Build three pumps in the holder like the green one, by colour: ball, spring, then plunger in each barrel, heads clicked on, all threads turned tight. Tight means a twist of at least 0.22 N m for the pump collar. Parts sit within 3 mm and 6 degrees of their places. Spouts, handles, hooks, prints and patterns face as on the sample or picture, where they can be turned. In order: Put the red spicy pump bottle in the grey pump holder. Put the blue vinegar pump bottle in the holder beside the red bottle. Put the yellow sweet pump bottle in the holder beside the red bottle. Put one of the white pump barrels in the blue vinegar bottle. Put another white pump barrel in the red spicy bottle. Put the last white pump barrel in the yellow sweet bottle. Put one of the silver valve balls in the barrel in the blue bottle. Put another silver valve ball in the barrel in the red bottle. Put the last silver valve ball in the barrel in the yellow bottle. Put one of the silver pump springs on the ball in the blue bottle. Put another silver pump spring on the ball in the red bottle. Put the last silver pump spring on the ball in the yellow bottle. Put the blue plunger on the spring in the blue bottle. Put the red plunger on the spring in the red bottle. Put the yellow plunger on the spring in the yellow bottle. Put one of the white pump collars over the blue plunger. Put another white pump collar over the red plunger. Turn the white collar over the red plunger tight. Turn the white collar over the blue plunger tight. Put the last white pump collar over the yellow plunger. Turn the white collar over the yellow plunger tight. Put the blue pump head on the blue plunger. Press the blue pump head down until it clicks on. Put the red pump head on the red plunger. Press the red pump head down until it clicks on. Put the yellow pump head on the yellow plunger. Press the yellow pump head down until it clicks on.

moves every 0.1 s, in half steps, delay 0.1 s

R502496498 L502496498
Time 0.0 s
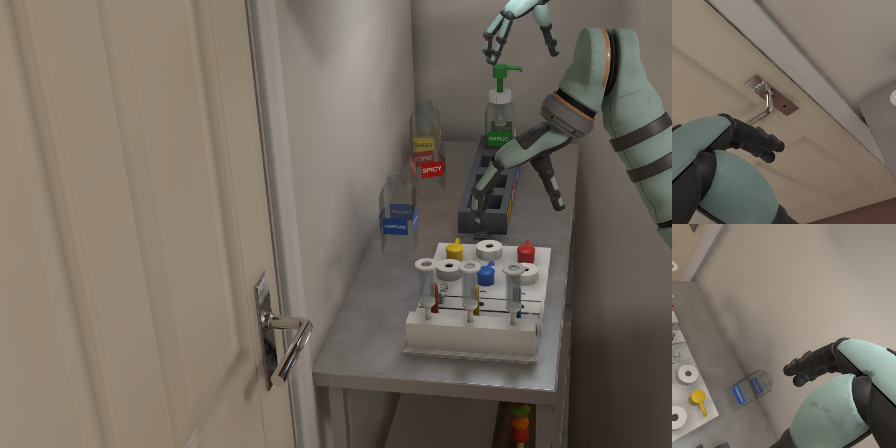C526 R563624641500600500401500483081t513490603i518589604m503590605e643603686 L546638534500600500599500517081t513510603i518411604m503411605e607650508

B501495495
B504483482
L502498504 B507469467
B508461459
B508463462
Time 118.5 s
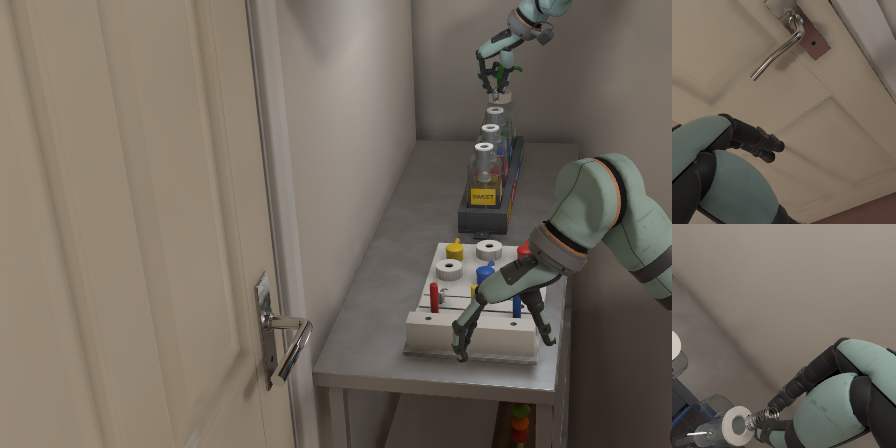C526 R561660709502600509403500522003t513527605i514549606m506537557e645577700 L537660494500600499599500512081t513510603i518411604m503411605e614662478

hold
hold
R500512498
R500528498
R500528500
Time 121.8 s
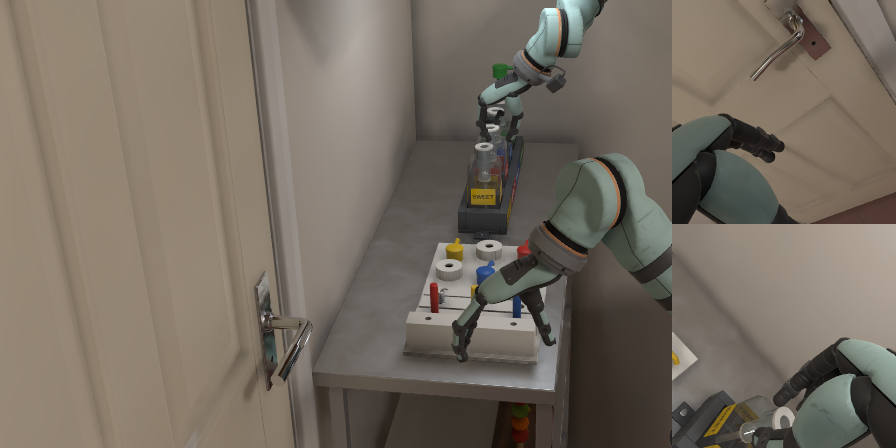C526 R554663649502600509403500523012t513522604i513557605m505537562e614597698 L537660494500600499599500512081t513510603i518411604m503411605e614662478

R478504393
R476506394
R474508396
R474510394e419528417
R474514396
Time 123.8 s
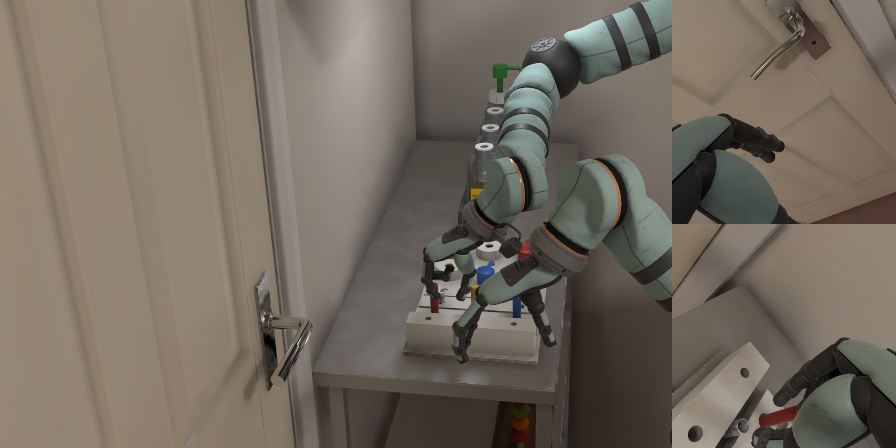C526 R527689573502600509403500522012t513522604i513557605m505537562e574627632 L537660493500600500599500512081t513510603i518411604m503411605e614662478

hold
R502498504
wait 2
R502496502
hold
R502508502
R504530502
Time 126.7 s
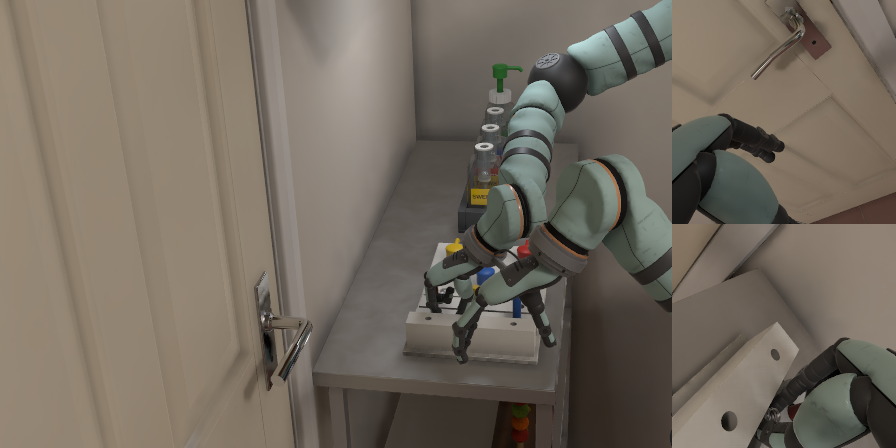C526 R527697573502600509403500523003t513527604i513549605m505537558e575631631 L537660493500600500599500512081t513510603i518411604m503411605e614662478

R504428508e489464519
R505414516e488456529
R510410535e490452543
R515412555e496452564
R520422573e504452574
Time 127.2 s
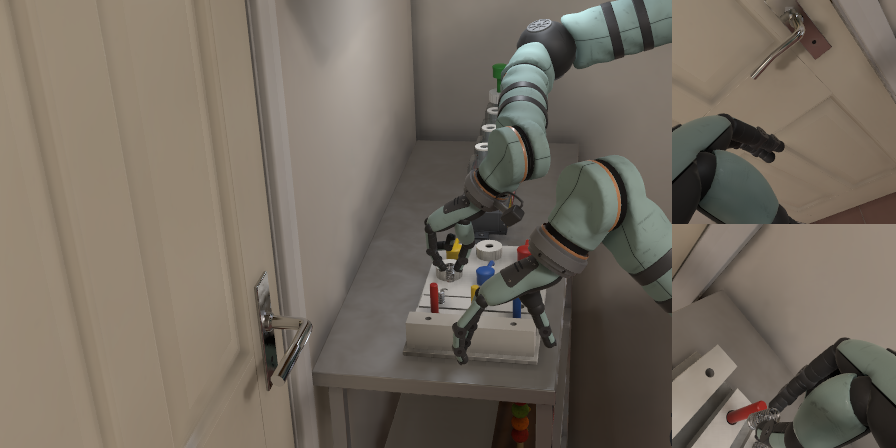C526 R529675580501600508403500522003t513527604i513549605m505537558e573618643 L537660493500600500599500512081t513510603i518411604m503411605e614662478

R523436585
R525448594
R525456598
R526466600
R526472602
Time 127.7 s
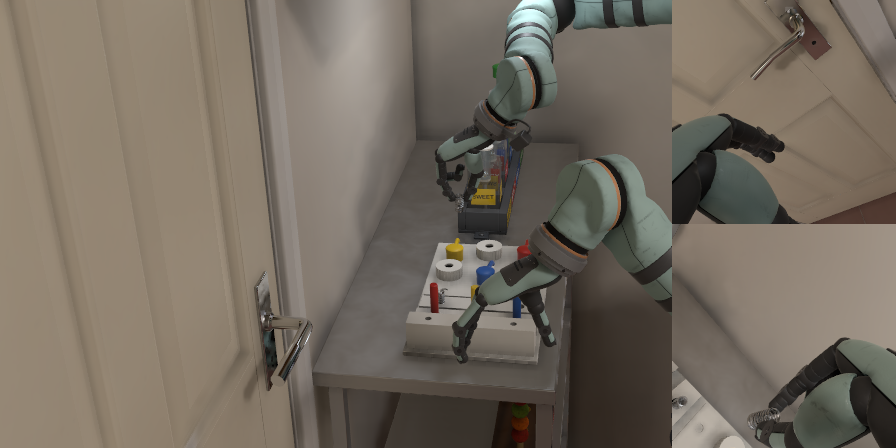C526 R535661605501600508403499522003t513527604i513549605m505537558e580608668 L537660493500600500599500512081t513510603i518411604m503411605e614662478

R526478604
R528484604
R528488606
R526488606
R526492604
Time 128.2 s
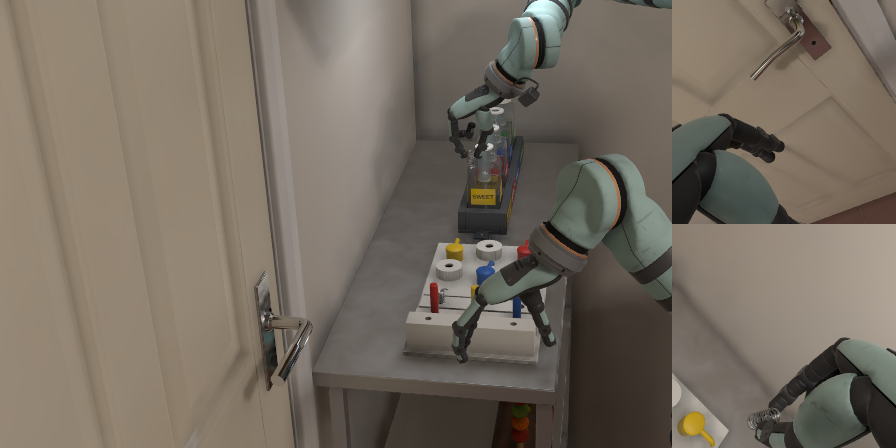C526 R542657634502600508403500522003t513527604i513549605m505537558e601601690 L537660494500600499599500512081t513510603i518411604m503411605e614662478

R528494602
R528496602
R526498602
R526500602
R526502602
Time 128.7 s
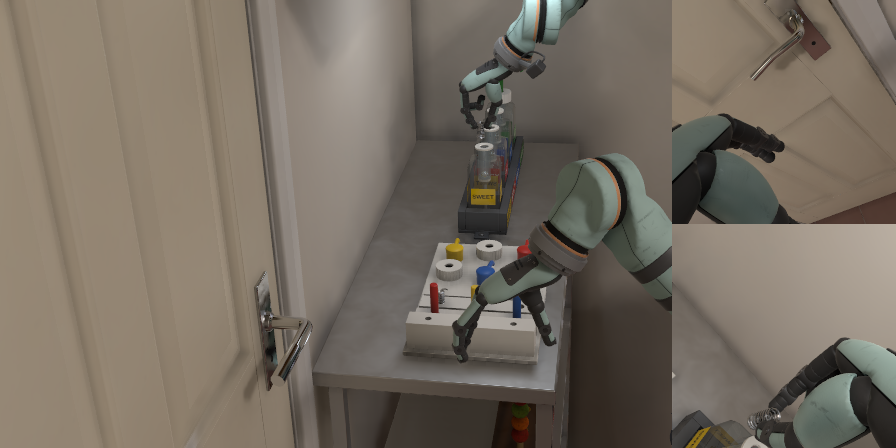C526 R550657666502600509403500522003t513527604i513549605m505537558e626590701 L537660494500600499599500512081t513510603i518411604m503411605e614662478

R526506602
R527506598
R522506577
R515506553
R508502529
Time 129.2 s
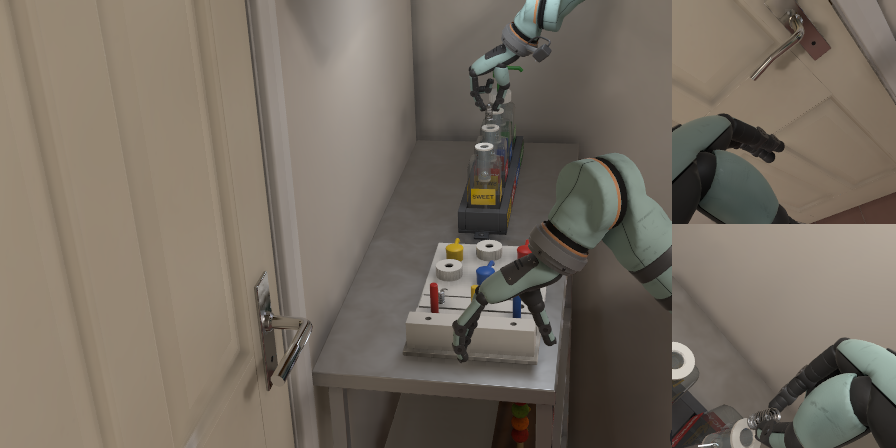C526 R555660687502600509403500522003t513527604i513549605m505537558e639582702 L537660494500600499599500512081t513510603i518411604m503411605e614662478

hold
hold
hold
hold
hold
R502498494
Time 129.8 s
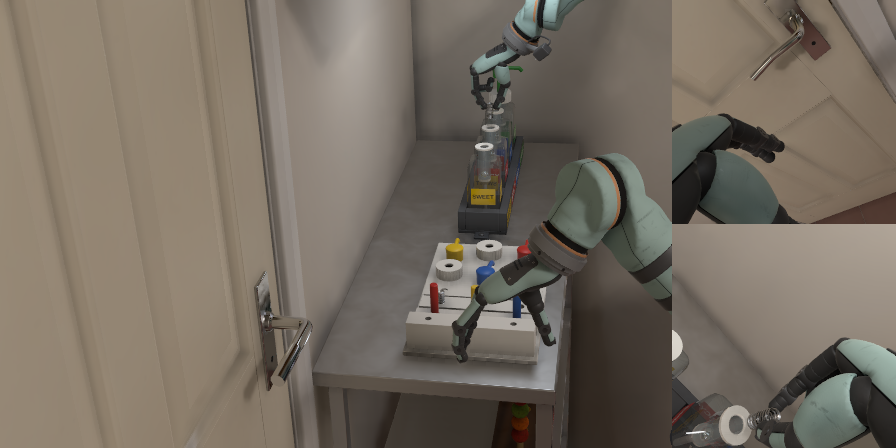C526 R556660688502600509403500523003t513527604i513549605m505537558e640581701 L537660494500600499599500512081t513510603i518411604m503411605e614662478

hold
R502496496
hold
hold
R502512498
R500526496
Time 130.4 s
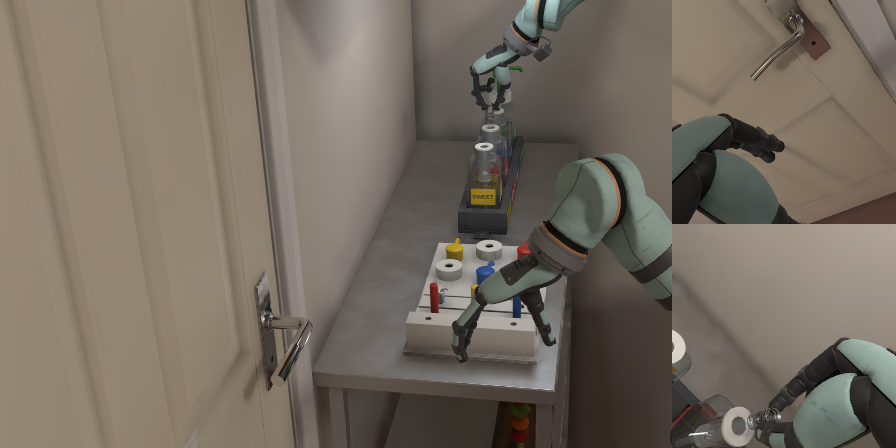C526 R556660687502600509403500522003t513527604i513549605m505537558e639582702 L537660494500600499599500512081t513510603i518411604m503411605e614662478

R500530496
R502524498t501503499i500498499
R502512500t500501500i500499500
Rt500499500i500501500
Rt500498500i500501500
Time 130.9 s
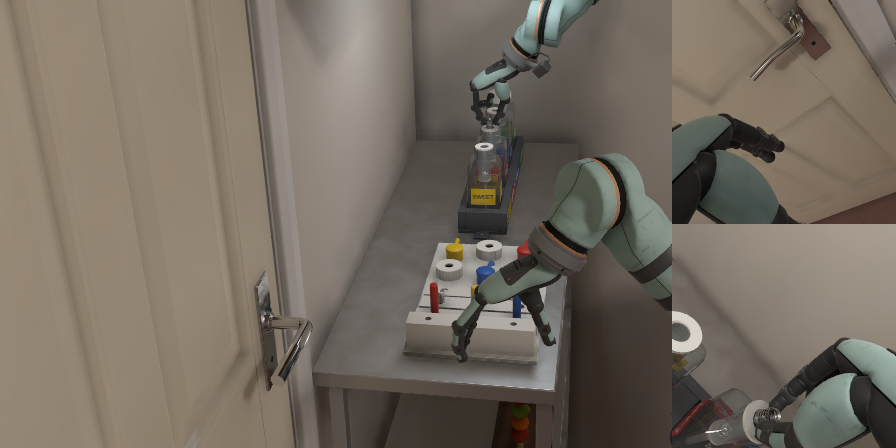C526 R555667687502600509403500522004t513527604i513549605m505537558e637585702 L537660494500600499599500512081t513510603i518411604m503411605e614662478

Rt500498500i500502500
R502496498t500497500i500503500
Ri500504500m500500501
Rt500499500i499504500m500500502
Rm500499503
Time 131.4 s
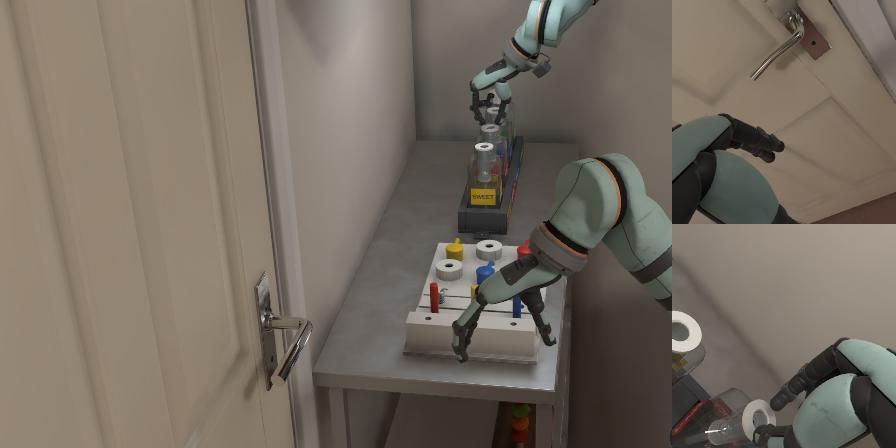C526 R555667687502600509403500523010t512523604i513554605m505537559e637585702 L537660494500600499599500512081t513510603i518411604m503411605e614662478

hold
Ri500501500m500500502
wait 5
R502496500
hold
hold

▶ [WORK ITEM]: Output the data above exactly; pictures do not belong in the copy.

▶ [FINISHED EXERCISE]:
Build three pumps in the holder like the green one, by colour: ball, spring, then plunger in each barrel, heads clicked on, all threads turned tight. Tight means a twist of at least 0.22 N m for the pump collar. Parts sit within 3 mm and 6 degrees of their places. Spouts, handles, hooks, prints and patterns face as on the sample or picture, where they can be turned. In order: Put the red spicy pump bottle in the grey pump holder. Put the blue vinegar pump bottle in the holder beside the red bottle. Put the yellow sweet pump bottle in the holder beside the red bottle. Put one of the white pump barrels in the blue vinegar bottle. Put another white pump barrel in the red spicy bottle. Put the last white pump barrel in the yellow sweet bottle. Put one of the silver valve balls in the barrel in the blue bottle. Put another silver valve ball in the barrel in the red bottle. Put the last silver valve ball in the barrel in the yellow bottle. Put one of the silver pump springs on the ball in the blue bottle. Put another silver pump spring on the ball in the red bottle. Put the last silver pump spring on the ball in the yellow bottle. Put the blue plunger on the spring in the blue bottle. Put the red plunger on the spring in the red bottle. Put the yellow plunger on the spring in the yellow bottle. Put one of the white pump collars over the blue plunger. Put another white pump collar over the red plunger. Turn the white collar over the red plunger tight. Turn the white collar over the blue plunger tight. Put the last white pump collar over the yellow plunger. Turn the white collar over the yellow plunger tight. Put the blue pump head on the blue plunger. Press the blue pump head down until it clicks on. Put the red pump head on the red plunger. Press the red pump head down until it clicks on. Put the yellow pump head on the yellow plunger. Press the yellow pump head down until it clicks on.

moves every 0.1 s, in half steps, delay 0.1 s

R502496498 L502496498
Time 0.0 s
C526 R563624641500600500401500483081t513490603i518589604m503590605e643603686 L546638534500600500599500517081t513510603i518411604m503411605e607650508

B501495495
B504483482
L502498504 B507469467
B508461459
B508463462
Time 118.5 s
C526 R561660709502600509403500522003t513527605i514549606m506537557e645577700 L537660494500600499599500512081t513510603i518411604m503411605e614662478

hold
hold
R500512498
R500528498
R500528500
Time 121.8 s
C526 R554663649502600509403500523012t513522604i513557605m505537562e614597698 L537660494500600499599500512081t513510603i518411604m503411605e614662478

R478504393
R476506394
R474508396
R474510394e419528417
R474514396
Time 123.8 s
C526 R527689573502600509403500522012t513522604i513557605m505537562e574627632 L537660493500600500599500512081t513510603i518411604m503411605e614662478

hold
R502498504
wait 2
R502496502
hold
R502508502
R504530502
Time 126.7 s
C526 R527697573502600509403500523003t513527604i513549605m505537558e575631631 L537660493500600500599500512081t513510603i518411604m503411605e614662478

R504428508e489464519
R505414516e488456529
R510410535e490452543
R515412555e496452564
R520422573e504452574
Time 127.2 s
C526 R529675580501600508403500522003t513527604i513549605m505537558e573618643 L537660493500600500599500512081t513510603i518411604m503411605e614662478

R523436585
R525448594
R525456598
R526466600
R526472602
Time 127.7 s
C526 R535661605501600508403499522003t513527604i513549605m505537558e580608668 L537660493500600500599500512081t513510603i518411604m503411605e614662478

R526478604
R528484604
R528488606
R526488606
R526492604
Time 128.2 s
C526 R542657634502600508403500522003t513527604i513549605m505537558e601601690 L537660494500600499599500512081t513510603i518411604m503411605e614662478

R528494602
R528496602
R526498602
R526500602
R526502602
Time 128.7 s
C526 R550657666502600509403500522003t513527604i513549605m505537558e626590701 L537660494500600499599500512081t513510603i518411604m503411605e614662478

R526506602
R527506598
R522506577
R515506553
R508502529
Time 129.2 s
C526 R555660687502600509403500522003t513527604i513549605m505537558e639582702 L537660494500600499599500512081t513510603i518411604m503411605e614662478

hold
hold
hold
hold
hold
R502498494
Time 129.8 s
C526 R556660688502600509403500523003t513527604i513549605m505537558e640581701 L537660494500600499599500512081t513510603i518411604m503411605e614662478

hold
R502496496
hold
hold
R502512498
R500526496
Time 130.4 s
C526 R556660687502600509403500522003t513527604i513549605m505537558e639582702 L537660494500600499599500512081t513510603i518411604m503411605e614662478

R500530496
R502524498t501503499i500498499
R502512500t500501500i500499500
Rt500499500i500501500
Rt500498500i500501500
Time 130.9 s
C526 R555667687502600509403500522004t513527604i513549605m505537558e637585702 L537660494500600499599500512081t513510603i518411604m503411605e614662478

Rt500498500i500502500
R502496498t500497500i500503500
Ri500504500m500500501
Rt500499500i499504500m500500502
Rm500499503
Time 131.4 s
C526 R555667687502600509403500523010t512523604i513554605m505537559e637585702 L537660494500600499599500512081t513510603i518411604m503411605e614662478

hold
Ri500501500m500500502
wait 5
R502496500
hold
hold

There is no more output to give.